Village and civil parish in North Yorkshire, England

Salton is a village and civil parish in North Yorkshire, England. The population of the village at the 2011 census was 110, but the details can be found listed in the civil parish of Edstone.

From 1974 to 2023 it was part of the district of Ryedale, it is now administered by the unitary North Yorkshire Council.

==History==
Salton is mentioned in the Domesday Book as belonging to the then Archbishop of York and having four villagers and five ploughlands. The name of the village derives from the Old English words of Salh, meaning a willow or sallow and tūn, which means an enclosure or farmstead.
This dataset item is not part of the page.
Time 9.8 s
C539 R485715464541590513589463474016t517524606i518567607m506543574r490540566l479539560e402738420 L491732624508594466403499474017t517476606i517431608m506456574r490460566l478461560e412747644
During the 12th century, the Norman St John of Beverley's Church, was set alight with the villagers inside by marauding Scots. The church, which had its last major renovation in 1881, was restored again in 2019 with a grant from the Heritage Lottery Funding. The church has been described as being a "near perfect example of Norman architecture", and is now a grade I listed building.

The population of the village in 2011 was 110, but for the purposes of census information, the data was included in the parish of Edstone. North Yorkshire County Council estimated the population of the parish to be 100 people in 2015.

==Geography==
The village lies 6 mi south of Kirkbymoorside and 6.5 mi south west of Pickering. Salton is in the relatively low-lying fertile land of the Vale of Pickering near to the confluence of the rivers Dove and Rye. The highest point in the parish is Cliff Hill, just to the south, which rises 150 ft above sea level.